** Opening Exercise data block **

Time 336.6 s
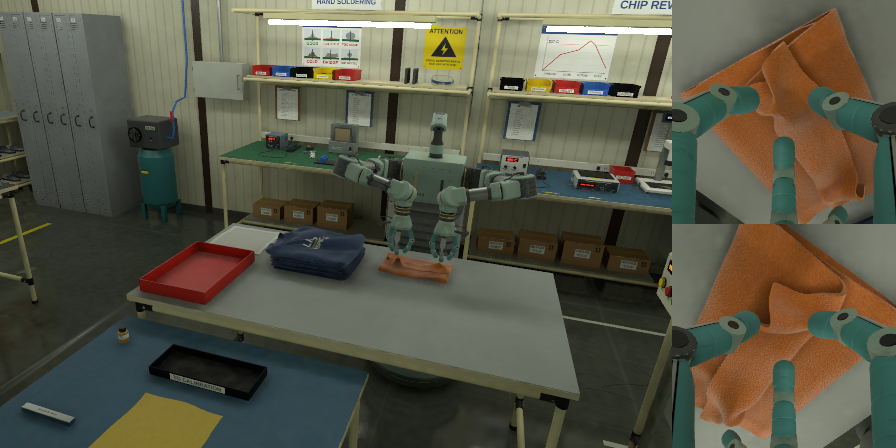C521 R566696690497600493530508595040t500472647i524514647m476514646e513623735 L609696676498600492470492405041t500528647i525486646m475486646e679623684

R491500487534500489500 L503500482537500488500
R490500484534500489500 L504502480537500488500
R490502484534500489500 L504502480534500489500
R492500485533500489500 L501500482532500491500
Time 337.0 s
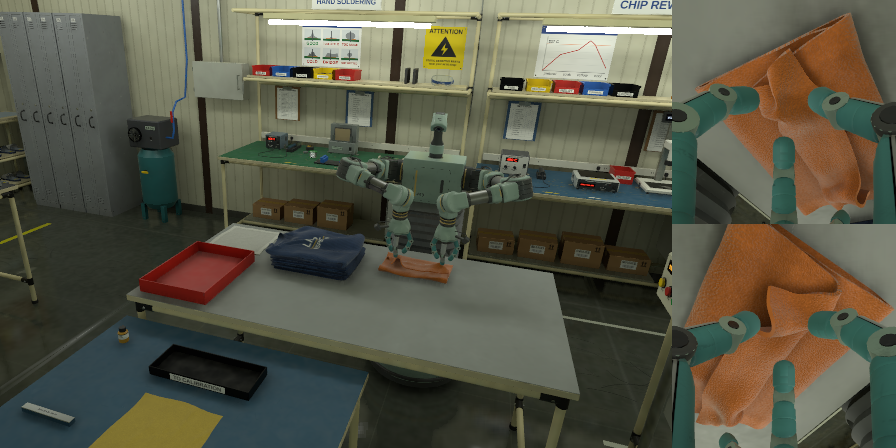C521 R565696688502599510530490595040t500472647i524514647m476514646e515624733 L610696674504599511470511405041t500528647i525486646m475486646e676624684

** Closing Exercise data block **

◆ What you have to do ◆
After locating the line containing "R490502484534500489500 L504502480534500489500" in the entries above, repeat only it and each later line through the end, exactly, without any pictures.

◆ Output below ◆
R490502484534500489500 L504502480534500489500
R492500485533500489500 L501500482532500491500
Time 337.0 s
C521 R565696688502599510530490595040t500472647i524514647m476514646e515624733 L610696674504599511470511405041t500528647i525486646m475486646e676624684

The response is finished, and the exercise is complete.